David Yates and Leah Yair published an article in Bloomberg Law on 10/26. The authors discuss the recent decision in the Michigan Court of Appeals that sets new precedent on the validity of e-signatures. Yair and Yates focus on the details of the case, how it affects the validity of e-signatures, and how insurance companies should change their policies to avoid situations arising from e-signatures.
"The Court of Appeals didn't specify what constitutes evidence of the e-signature being that of the insured, so it isn't yet clear what a court may deem as sufficient evidence," write Yair and Yates. "[The court's] decision seems to indicate a trend that courts may not enforce an e-signed form for reduced coverage, when contested, without additional proof that the e-signature is the insured's signature."

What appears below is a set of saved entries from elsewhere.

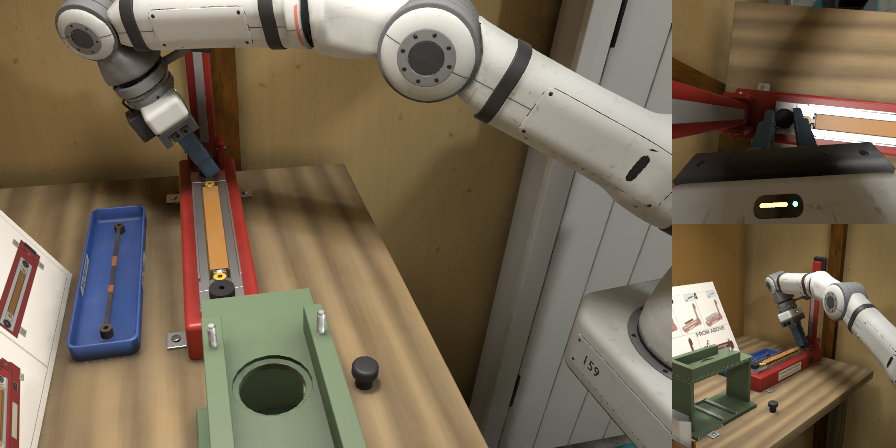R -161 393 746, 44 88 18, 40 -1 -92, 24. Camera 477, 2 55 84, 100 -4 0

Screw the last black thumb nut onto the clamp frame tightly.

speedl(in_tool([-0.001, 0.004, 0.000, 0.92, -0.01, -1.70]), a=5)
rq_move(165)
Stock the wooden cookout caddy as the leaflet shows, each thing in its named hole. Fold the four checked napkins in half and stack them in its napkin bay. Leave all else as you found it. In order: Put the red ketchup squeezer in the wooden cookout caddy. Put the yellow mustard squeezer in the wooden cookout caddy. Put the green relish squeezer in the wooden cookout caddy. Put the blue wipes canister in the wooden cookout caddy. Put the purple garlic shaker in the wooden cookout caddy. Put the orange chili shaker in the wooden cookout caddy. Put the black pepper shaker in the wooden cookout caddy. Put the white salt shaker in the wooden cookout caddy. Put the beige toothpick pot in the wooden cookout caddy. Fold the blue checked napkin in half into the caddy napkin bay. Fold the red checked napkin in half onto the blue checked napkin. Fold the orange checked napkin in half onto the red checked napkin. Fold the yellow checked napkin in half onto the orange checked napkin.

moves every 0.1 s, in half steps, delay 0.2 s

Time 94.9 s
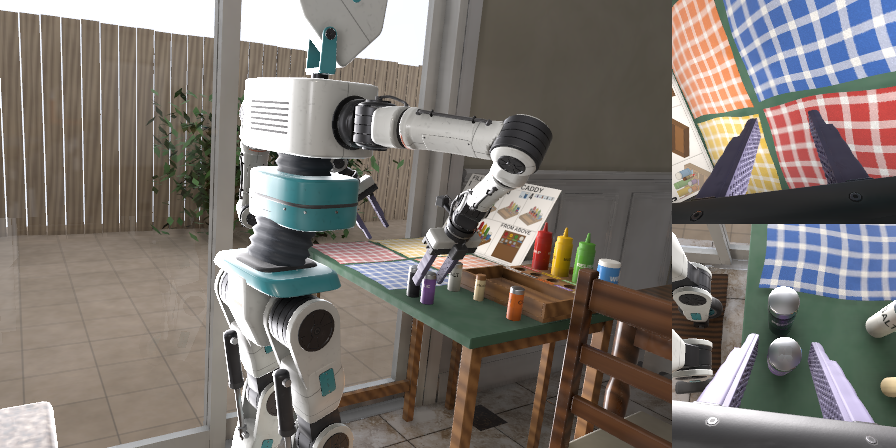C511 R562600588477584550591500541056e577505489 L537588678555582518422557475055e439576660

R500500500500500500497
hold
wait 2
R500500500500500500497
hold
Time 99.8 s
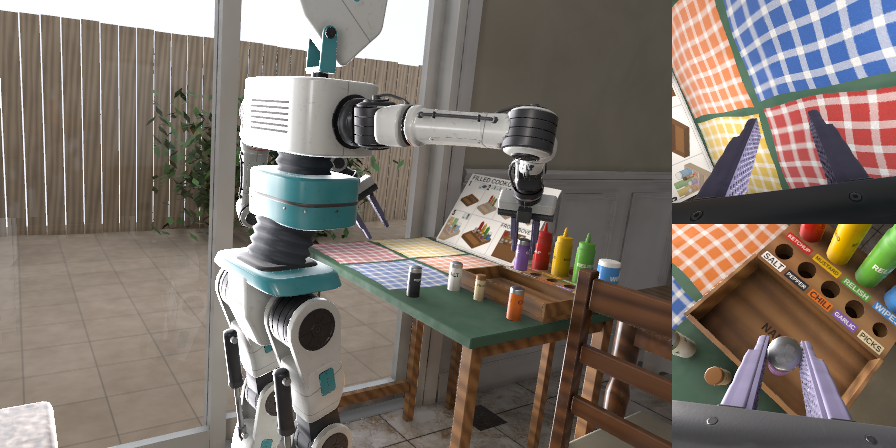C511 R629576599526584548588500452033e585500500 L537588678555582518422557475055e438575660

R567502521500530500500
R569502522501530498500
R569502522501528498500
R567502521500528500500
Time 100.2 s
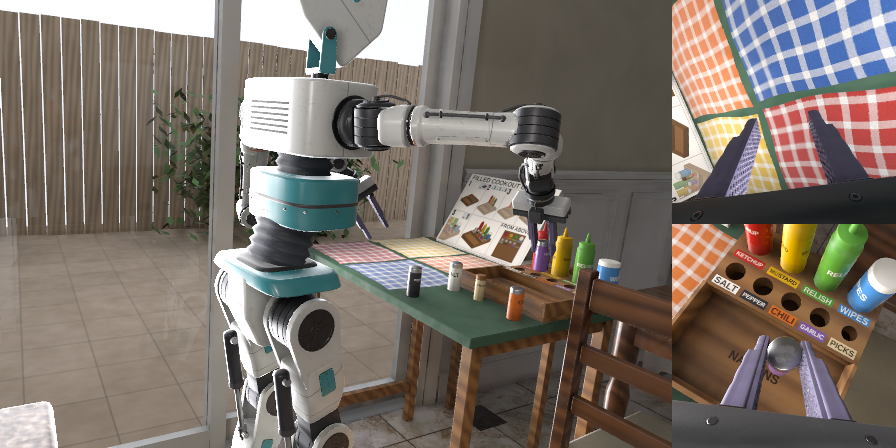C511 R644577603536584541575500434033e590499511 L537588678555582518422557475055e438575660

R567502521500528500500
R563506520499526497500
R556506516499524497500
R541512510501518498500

In this case, the claimant electronically signed a document lowering their policy limit but appealed that their signature was invalid since there was no evidence of intent to sign. Despite the court ruling that the signature was not valid, the insurance company was able to find other evidence of the claimant's intent to reduce their policy limit. While the insurance company got out of this situation, Yair and Yates offer guidance on how to avoid the situation in the future.
"The Court of Appeals found that an electronically typed name on a document does not by itself establish that the individual electronically signed the document in accordance with UETA," the pair wrote. "Insurance carriers and underwriting departments should create safeguards to ensure policy choices are not contested later."